И еще Димка почувствовал в ту ночь объяснения, что не все еще высказано матерью, не все, потому что запах вина и помады говорит не только о мучениях, не только о сульфидине, который тайком передает ей герр Вуппер, приворовывая где-то на складе, но еще и о тайных радостях. И он, стиснутый, закоченелый, позволял матери обнимать себя,
«Димка, Димка… Еще и жить хочется, жить. Кругом кровь, одни лапанья, угрозы и приказы. И хочется, чтобы защитил кто-то. Мне надоело все самой. Твой отец не был мне защитником, я сама спасала его. А теперь вот война. Совсем трудно. Не могу больше. Хочу, чтобы рядом был мужчина, надежный, чтоб больше ничего и никого не бояться.

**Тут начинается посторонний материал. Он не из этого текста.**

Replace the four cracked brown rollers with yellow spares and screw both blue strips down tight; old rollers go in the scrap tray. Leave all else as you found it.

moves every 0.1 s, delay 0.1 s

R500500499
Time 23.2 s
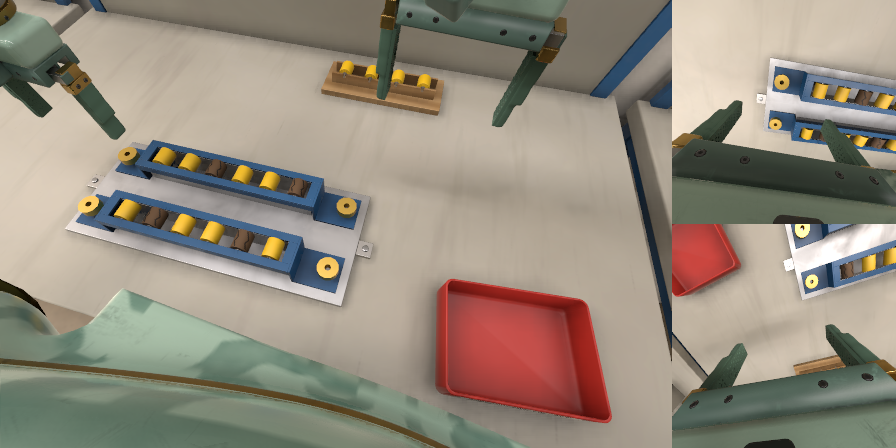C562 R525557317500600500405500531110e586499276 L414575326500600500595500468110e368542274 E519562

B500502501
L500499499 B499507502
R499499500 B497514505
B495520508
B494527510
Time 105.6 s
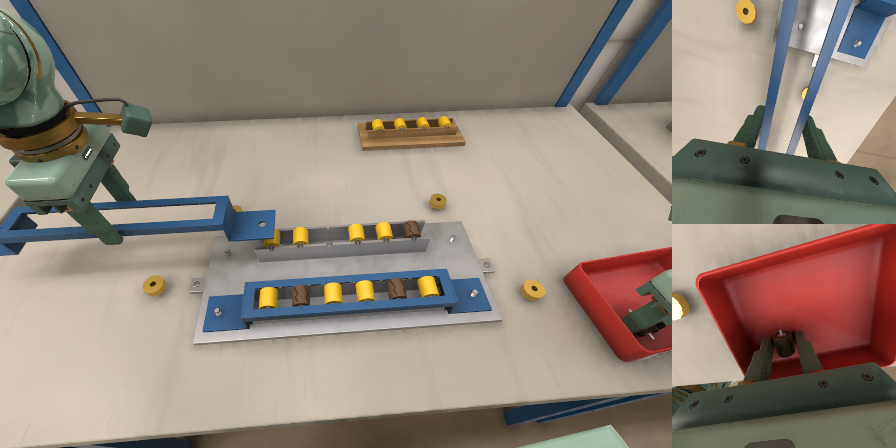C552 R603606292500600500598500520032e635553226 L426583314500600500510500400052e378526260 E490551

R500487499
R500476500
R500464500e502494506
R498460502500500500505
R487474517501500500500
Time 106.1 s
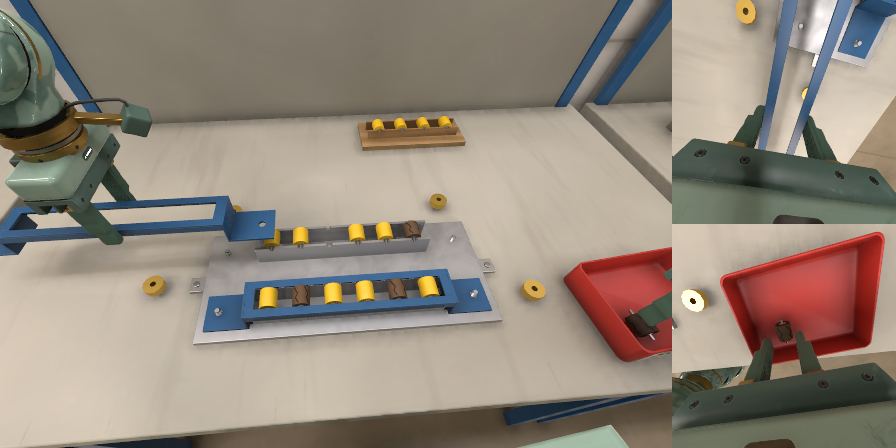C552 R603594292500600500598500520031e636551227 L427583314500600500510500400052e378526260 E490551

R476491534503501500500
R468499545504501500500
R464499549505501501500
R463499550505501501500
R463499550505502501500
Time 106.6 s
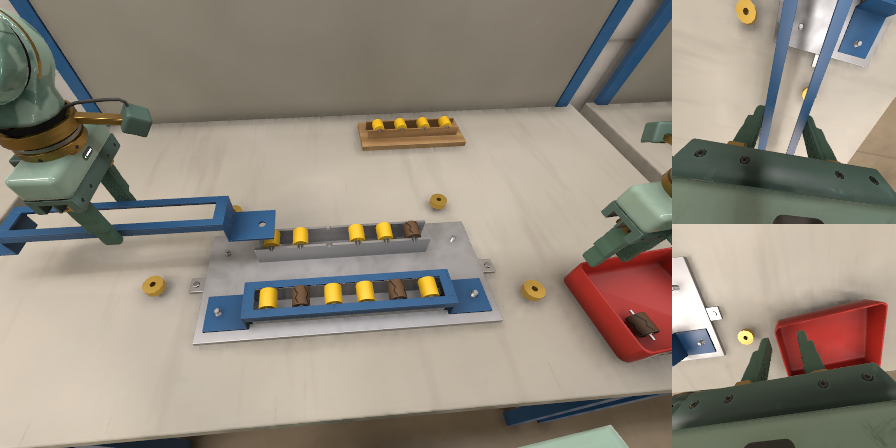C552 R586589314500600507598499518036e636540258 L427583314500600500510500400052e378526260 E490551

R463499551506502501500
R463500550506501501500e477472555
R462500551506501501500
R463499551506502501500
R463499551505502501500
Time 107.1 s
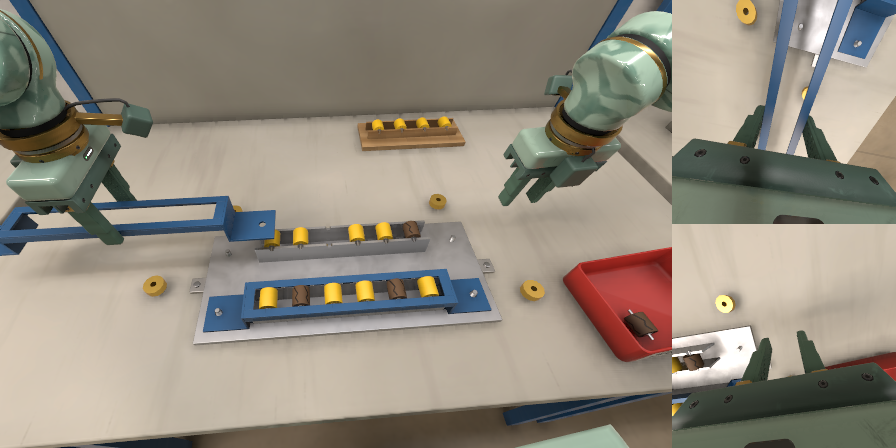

Димка, ты когда-нибудь поймешь, что такое женщина. Не сейчас не сейчас…» Димка слушал мать и весь разламывался на части, весь исходил внутренней, непонятной ему самому болью — то сталкивались в его сердчишке любовь, нежность, ревность, ненависть, и рождался в этих муках какой-то новый мир — взрослый, загадочный, трудный, непостижимый до конца ни для кого, и уж тем более для него, мальчишки.
…Но не об этом же рассказывать Головану, не об этом! И Димка безудержно хвастается своей отчаянностью, выходками, поджогами и взрывами, в которых он уцелел чудом, благодаря невероятному везению. Жуткие, ну просто жуткие случаи!